経営者にとって最も大切なこととは何でしょうか。曲がりなりにも経営者の立場になってからずっと考えているテーマです。
営業力や発想力だという人もいれば、人脈や行動力だという人もいます。なかには忍耐力や胆力だという人もいます。健康を第一に挙げる人もいます。
おそらくどれも正解だと思います。
そして、最近ふと思うことはこれらに加えてより大切なことは、事業の終わりを悟り自ら撤退する判断を下す勇気を持てるかどうかということです。
倒産というものはある日突然やってくるものでなく、その前に売り上げが落ちてきたり、お得意様との取引がなくなったりして徐々に経営が悪化していくのが通常です。

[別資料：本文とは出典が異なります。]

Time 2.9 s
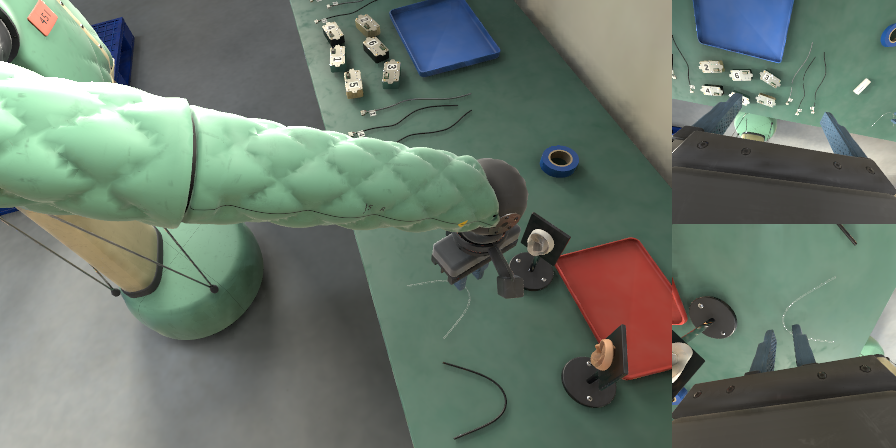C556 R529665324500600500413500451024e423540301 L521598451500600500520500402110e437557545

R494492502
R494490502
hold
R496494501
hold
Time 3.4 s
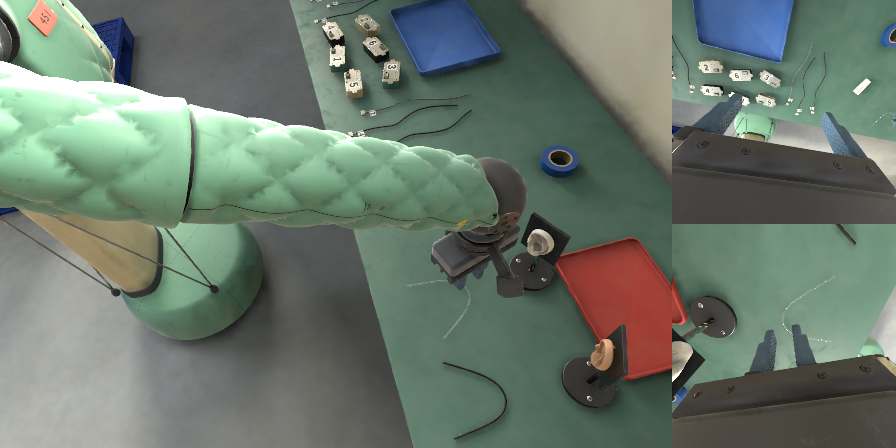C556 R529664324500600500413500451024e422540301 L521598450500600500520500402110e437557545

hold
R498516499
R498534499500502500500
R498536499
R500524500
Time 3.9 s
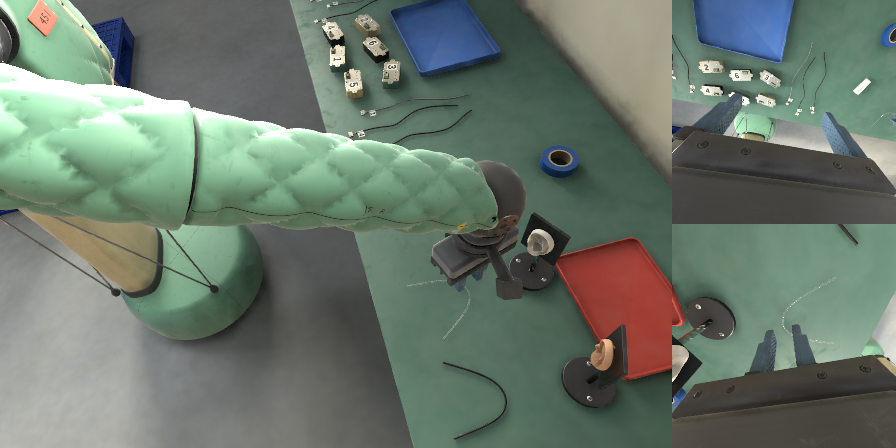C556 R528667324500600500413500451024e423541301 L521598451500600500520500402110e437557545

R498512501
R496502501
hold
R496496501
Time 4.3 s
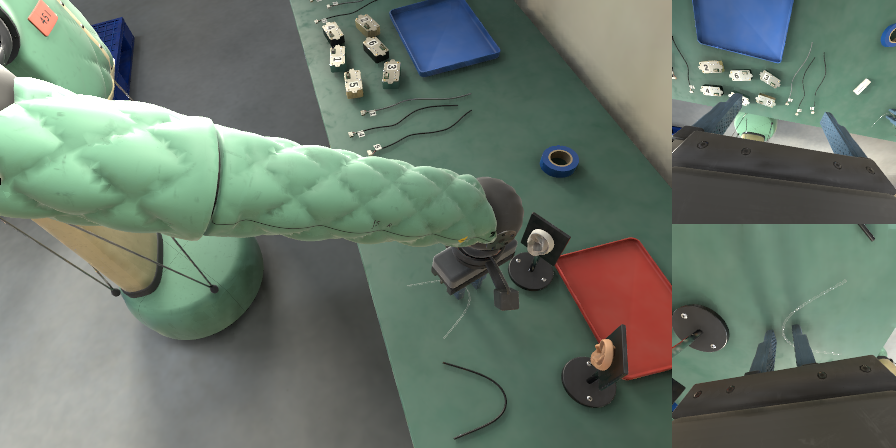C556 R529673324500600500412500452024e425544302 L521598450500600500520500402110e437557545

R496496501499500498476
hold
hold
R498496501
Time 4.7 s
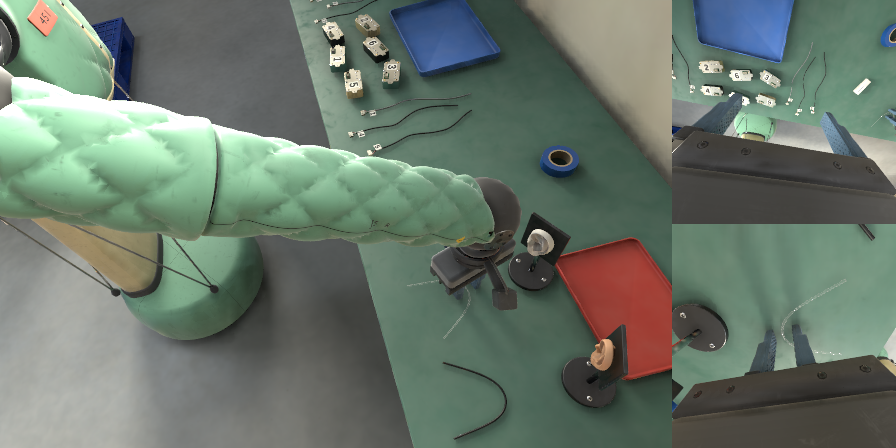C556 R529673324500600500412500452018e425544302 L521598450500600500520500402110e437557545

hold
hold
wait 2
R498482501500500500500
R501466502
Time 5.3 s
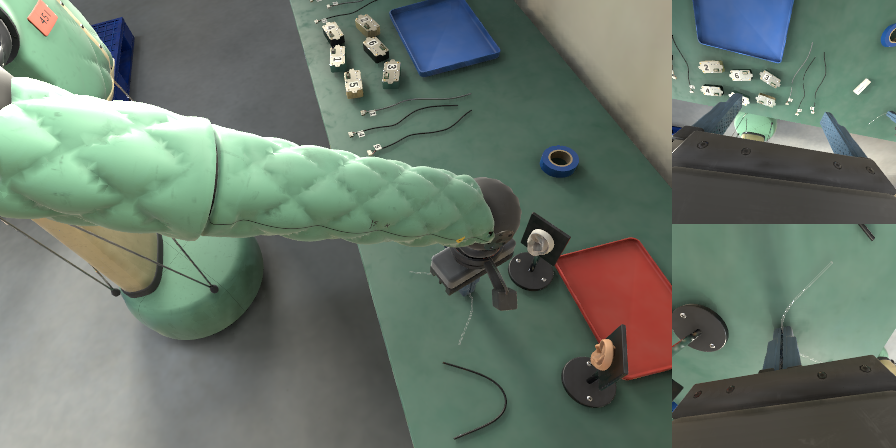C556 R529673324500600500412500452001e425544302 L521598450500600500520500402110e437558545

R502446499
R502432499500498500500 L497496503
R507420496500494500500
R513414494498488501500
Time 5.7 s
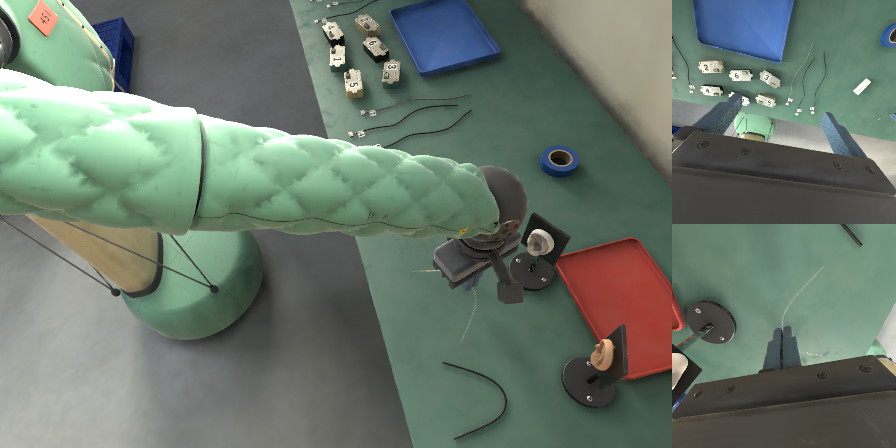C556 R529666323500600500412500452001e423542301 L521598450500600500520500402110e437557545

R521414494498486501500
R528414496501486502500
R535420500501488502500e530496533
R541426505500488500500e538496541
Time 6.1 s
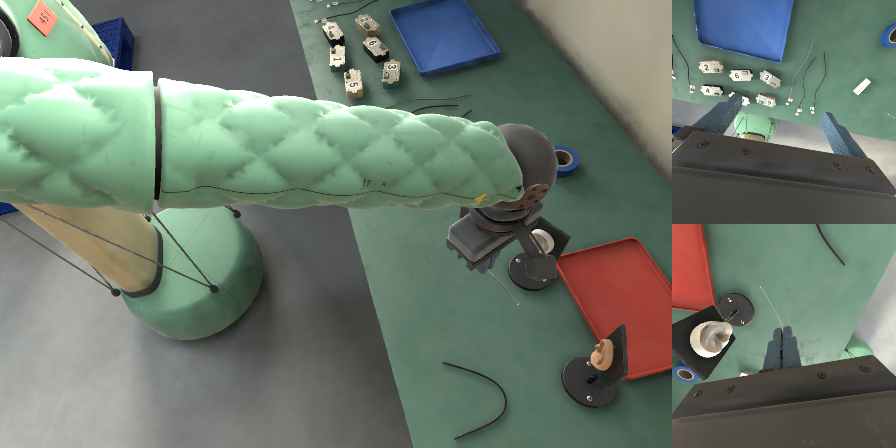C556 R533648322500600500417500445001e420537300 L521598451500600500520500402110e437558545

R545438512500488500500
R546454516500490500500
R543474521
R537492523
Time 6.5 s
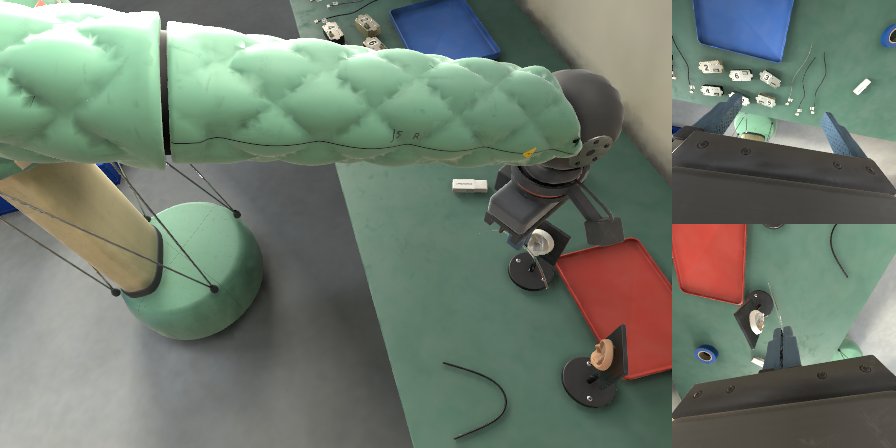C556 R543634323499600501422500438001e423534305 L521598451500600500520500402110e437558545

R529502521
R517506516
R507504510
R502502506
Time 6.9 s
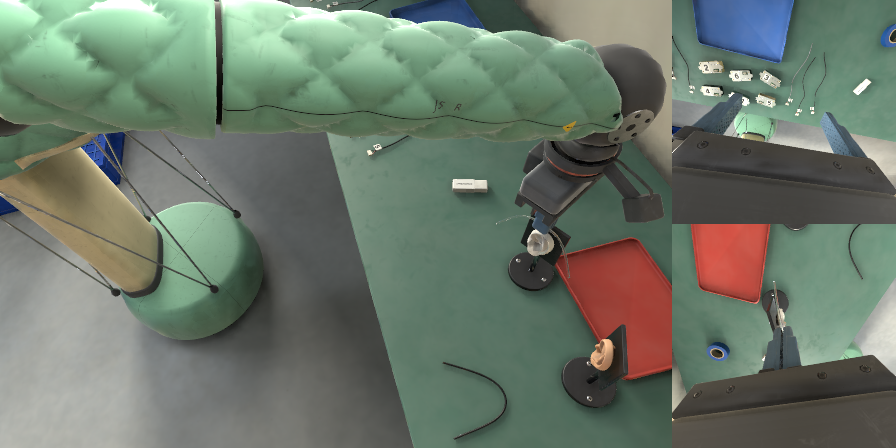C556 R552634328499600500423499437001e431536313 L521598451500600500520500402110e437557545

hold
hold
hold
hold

経営者の殆どは経営状態が芳しくなければそれを立て直そうと努力します。経営の見直しや新商品の開発、営業力の強化、社員のリストラといった手法です。
それでも不景気や社会情勢の変化、健康状態、高齢化等によりどうしても立て直しが難しいケースがあります。倒産の直接の原因はその殆どが資金繰りの悪化ですが、銀行は取引先がどんな状況だろうと担保以上の融資はしてくれません。
資本主義社会の本質は競争であり、弱肉強食、優勝劣敗です。競争で敗れた者はただリングから去るのみです。
しかし、なかには既に勝負は決まったのにこれを認めようとしない経営者がいます。まだ何とかなるのではないか、という何の根拠もない希望にすがりついて悪あがきをするのです。
その結果、最後にはどうすることもできなくなって夜逃げという最悪の結末を迎えることになります。夜逃げした本人はそれでいいでしょうが、残された人たちは悲惨です。
もし連帯保証人がいたらその人が全責任を被ることになります。取引先にしてみれば売掛金が回収できず場合によっては連鎖倒産を招きかねません。顧客は放置されたままで途方に暮れてしまいます。
こういった状態になったらもう本人も会社も再起は不可能です。もっと早く余力のあるうちに会社を畳んでおけばこれほど多くの人に迷惑を掛けることもありません。その結果、いつかやり直しのチャンスも巡ってくるかもしれません。
ダメだと思ったら恥を忍んで潔く負けを認め、勇気をもって早めに撤退すること。実はこれこそが経営者にとって最も大切なことではないかと思うのです。